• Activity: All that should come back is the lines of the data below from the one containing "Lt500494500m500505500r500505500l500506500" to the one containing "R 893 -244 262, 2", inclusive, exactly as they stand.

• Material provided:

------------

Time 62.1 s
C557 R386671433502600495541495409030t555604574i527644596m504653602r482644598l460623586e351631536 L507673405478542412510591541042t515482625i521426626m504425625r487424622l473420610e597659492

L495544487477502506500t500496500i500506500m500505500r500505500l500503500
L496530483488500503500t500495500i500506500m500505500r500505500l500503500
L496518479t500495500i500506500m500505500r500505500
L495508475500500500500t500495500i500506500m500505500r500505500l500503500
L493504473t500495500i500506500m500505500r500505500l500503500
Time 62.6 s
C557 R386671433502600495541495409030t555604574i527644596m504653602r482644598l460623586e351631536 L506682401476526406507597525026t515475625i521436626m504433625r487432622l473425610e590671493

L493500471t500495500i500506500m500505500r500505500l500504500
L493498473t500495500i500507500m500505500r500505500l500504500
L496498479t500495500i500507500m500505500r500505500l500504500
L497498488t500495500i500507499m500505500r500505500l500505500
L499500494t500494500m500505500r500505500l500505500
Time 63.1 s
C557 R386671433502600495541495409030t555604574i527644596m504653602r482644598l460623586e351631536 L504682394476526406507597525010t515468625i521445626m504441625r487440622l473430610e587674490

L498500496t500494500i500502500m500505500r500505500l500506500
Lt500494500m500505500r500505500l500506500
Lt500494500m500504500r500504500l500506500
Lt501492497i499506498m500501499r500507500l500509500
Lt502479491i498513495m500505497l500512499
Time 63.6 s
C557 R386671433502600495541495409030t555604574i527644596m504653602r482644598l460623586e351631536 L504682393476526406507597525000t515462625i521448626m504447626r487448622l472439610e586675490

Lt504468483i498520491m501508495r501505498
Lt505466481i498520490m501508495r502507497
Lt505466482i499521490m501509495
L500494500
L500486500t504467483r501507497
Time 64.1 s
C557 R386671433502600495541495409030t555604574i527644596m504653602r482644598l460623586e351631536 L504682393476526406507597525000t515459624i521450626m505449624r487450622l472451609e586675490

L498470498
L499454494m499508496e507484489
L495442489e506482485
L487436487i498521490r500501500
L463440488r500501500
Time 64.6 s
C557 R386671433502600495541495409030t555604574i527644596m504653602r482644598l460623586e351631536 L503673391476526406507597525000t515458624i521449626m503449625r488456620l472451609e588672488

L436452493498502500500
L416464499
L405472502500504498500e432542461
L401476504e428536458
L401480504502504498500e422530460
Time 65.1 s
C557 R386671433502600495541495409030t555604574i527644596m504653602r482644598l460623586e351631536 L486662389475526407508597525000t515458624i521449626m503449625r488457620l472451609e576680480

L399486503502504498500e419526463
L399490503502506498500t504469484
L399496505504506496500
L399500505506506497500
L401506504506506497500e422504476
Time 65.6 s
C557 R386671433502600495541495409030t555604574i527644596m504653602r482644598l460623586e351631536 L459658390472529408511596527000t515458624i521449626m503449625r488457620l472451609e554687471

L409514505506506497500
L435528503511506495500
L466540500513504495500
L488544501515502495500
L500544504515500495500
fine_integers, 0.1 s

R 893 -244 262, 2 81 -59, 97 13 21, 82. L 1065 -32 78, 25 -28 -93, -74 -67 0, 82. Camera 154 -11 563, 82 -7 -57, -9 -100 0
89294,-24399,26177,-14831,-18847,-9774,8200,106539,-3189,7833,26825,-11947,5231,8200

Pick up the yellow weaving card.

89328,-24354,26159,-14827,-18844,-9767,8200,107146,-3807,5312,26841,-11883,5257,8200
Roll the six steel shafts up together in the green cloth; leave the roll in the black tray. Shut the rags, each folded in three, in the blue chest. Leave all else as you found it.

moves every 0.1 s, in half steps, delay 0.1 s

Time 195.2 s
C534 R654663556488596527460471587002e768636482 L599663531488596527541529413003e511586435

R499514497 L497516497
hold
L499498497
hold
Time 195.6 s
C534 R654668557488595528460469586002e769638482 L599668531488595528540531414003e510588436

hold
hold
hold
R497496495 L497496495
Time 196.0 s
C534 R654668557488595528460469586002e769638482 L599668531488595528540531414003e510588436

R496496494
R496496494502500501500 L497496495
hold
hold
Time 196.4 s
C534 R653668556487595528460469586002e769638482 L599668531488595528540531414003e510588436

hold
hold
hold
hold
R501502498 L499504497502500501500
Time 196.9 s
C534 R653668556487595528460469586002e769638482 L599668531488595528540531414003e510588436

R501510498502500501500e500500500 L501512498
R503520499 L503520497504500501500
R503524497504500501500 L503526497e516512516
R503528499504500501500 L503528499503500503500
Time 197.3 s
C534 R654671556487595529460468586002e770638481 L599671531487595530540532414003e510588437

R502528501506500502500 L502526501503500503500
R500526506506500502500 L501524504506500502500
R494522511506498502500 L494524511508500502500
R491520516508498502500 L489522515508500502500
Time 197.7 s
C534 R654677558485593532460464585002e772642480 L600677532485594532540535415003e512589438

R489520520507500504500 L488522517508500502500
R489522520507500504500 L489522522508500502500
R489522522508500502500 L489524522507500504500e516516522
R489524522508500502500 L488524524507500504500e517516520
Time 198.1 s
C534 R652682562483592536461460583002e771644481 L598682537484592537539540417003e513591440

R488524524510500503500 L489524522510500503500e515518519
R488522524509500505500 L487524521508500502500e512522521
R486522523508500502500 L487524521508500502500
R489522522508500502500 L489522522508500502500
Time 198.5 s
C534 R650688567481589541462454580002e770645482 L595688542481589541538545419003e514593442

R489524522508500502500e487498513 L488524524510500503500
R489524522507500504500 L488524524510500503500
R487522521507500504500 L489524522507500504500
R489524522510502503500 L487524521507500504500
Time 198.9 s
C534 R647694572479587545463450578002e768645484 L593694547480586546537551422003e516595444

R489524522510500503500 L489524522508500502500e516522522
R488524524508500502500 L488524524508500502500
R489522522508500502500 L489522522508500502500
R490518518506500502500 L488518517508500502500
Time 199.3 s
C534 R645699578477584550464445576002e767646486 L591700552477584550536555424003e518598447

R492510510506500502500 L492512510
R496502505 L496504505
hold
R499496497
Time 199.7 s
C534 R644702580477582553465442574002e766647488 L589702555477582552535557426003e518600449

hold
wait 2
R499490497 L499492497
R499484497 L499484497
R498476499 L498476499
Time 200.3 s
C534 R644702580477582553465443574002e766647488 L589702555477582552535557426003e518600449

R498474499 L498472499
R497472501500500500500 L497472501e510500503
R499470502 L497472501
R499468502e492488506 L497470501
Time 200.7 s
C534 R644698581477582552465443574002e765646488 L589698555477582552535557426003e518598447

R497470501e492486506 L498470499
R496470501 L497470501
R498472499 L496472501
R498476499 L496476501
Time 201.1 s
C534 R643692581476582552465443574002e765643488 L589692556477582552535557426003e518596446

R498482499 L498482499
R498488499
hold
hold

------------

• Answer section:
Lt500494500m500505500r500505500l500506500
Lt500494500m500504500r500504500l500506500
Lt501492497i499506498m500501499r500507500l500509500
Lt502479491i498513495m500505497l500512499
Time 63.6 s
C557 R386671433502600495541495409030t555604574i527644596m504653602r482644598l460623586e351631536 L504682393476526406507597525000t515462625i521448626m504447626r487448622l472439610e586675490

Lt504468483i498520491m501508495r501505498
Lt505466481i498520490m501508495r502507497
Lt505466482i499521490m501509495
L500494500
L500486500t504467483r501507497
Time 64.1 s
C557 R386671433502600495541495409030t555604574i527644596m504653602r482644598l460623586e351631536 L504682393476526406507597525000t515459624i521450626m505449624r487450622l472451609e586675490

L498470498
L499454494m499508496e507484489
L495442489e506482485
L487436487i498521490r500501500
L463440488r500501500
Time 64.6 s
C557 R386671433502600495541495409030t555604574i527644596m504653602r482644598l460623586e351631536 L503673391476526406507597525000t515458624i521449626m503449625r488456620l472451609e588672488

L436452493498502500500
L416464499
L405472502500504498500e432542461
L401476504e428536458
L401480504502504498500e422530460
Time 65.1 s
C557 R386671433502600495541495409030t555604574i527644596m504653602r482644598l460623586e351631536 L486662389475526407508597525000t515458624i521449626m503449625r488457620l472451609e576680480

L399486503502504498500e419526463
L399490503502506498500t504469484
L399496505504506496500
L399500505506506497500
L401506504506506497500e422504476
Time 65.6 s
C557 R386671433502600495541495409030t555604574i527644596m504653602r482644598l460623586e351631536 L459658390472529408511596527000t515458624i521449626m503449625r488457620l472451609e554687471

L409514505506506497500
L435528503511506495500
L466540500513504495500
L488544501515502495500
L500544504515500495500
fine_integers, 0.1 s

R 893 -244 262, 2 81 -59, 97 13 21, 82. L 1065 -32 78, 25 -28 -93, -74 -67 0, 82. Camera 154 -11 563, 82 -7 -57, -9 -100 0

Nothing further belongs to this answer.